WebRTC header extensions review
WebRTC supports the concept of RTP header extensions to extend media packets with additional metadata. One of the most common use cases is to attach the audio level to audio packets so that the server can calculate active speakers without having to decode the audio packets.
Some of these header extensions are standard and have been used for a while, but there are others that are added by Google when needed and are only documented lightly in the website and the libwebrtc code. Those header extensions and its usage is not very well know and this post is an attempt to give visibility of them for the WebRTC community.
To discover some of these headers you can usually take a look at the Offer/Answer of a Google Meet session or take a look at the libwebrtc source code here: https://chromium.googlesource.com/external/webrtc/+/master/api/rtp_parameters.h
Audio Levels (urn:ietf:params:rtp-hdrext:ssrc-audio-level) Doc
[Very common]
The header contains the audio level (volume) of the audio contained in this audio package, as well as an optional bit (not usually utilized) that indicates if the packet is voice or another sort of audio.
Use case: A server not decoding audio can still detect the active and/or dominant speaker in a session.
Mixer to client audio levels (urn:ietf:params:rtp-hdrext:csrc-audio-level) Doc
[Not very common but Google Meet uses it]
This header extension includes information about the different sources contributing to the audio of this packet and their audio levels.
Use case: If a server combines or merges audio, an audio stream can portray various speakers simultaneously, and this header enables the receiver to identify the particular user who was speaking during that period.
Inband Confort Noise (http://www.webrtc.org/experiments/rtp-hdrext/inband-c) Doc
[Anybody using it?]
This header extension informs if the audio packet includes confort noise and its level.
Use case: A server could de-prioritize these packets or avoid including them in the mixing.

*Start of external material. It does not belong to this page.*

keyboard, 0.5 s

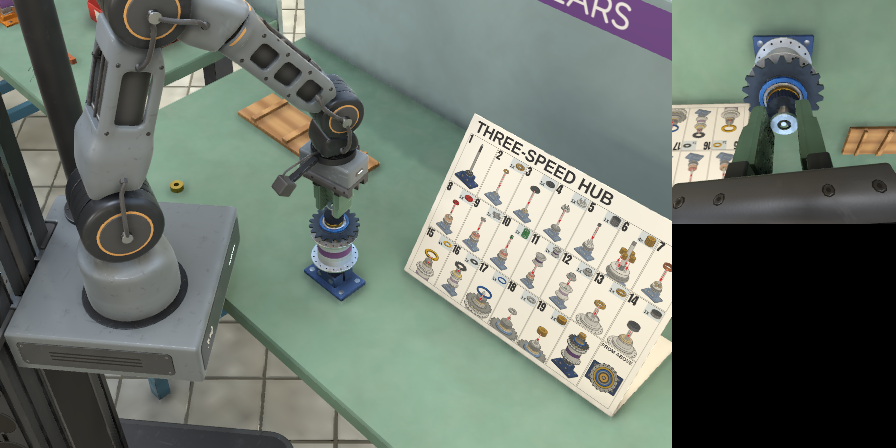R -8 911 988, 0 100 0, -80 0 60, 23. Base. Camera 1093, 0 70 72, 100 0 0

A receiver could use it as a hint for discontinuous transmission being enabled.
Absolute Send Time (http://www.webrtc.org/experiments/rtp-hdrext/abs-send-time) Doc
[Legacy]
This header extension includes an NTP timestamp for when the packet was sent instead of when the media was captured.
Use case: The main use case is for server side bandwidth estimation to be able to detect changes in inter packet latency and use it to estimate the bandwidth available and send it back to the sender (f.e. using a REMB RTCP packet) if needed.
Capture Time (http://www.webrtc.org/experiments/rtp-hdrext/abs-capture-time) Doc
[Not very common but Google Meet uses it]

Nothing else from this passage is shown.